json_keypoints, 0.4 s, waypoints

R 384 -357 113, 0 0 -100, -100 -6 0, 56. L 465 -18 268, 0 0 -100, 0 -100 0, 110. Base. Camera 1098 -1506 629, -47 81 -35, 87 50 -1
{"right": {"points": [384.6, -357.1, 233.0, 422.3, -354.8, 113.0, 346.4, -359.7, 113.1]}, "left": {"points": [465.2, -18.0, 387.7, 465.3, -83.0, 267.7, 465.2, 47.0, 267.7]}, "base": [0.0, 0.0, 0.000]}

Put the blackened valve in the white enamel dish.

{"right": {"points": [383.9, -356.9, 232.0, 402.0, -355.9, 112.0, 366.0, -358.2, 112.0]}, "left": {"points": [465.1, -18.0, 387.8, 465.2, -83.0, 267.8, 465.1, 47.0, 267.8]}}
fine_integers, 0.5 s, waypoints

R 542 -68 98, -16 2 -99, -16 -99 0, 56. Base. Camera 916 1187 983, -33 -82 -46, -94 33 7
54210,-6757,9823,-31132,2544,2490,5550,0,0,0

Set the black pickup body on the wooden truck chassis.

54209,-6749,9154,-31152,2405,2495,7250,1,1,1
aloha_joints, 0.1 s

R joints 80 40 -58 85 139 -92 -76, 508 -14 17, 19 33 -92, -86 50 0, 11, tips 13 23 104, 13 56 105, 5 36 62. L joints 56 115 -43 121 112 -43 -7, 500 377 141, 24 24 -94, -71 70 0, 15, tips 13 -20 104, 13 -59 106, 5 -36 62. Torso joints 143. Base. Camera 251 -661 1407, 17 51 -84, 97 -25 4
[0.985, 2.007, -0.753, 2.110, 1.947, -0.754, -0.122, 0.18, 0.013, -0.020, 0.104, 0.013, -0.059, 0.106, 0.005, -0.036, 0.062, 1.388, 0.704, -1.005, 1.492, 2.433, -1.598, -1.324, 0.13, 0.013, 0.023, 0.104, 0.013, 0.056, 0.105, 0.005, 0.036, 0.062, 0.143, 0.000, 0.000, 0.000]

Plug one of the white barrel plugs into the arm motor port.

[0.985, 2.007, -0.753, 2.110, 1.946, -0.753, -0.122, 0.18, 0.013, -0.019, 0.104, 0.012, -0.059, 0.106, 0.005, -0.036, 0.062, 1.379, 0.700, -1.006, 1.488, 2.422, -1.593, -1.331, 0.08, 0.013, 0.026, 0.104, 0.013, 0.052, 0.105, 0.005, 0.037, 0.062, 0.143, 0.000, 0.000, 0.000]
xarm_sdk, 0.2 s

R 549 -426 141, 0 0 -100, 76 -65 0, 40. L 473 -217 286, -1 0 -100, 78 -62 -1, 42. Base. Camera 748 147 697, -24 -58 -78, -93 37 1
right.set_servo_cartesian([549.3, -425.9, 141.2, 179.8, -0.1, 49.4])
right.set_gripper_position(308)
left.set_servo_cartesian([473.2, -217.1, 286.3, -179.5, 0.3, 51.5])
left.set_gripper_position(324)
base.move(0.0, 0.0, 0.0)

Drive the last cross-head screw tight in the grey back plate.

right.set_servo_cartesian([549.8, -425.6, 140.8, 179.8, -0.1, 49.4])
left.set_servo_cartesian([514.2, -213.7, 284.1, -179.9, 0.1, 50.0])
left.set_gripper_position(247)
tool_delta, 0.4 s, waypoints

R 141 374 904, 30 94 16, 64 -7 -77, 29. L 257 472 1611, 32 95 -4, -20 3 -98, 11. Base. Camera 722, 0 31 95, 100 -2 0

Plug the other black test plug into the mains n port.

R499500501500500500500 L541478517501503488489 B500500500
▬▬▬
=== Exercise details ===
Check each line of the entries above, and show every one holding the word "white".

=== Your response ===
Put the blackened valve in the white enamel dish.
Plug one of the white barrel plugs into the arm motor port.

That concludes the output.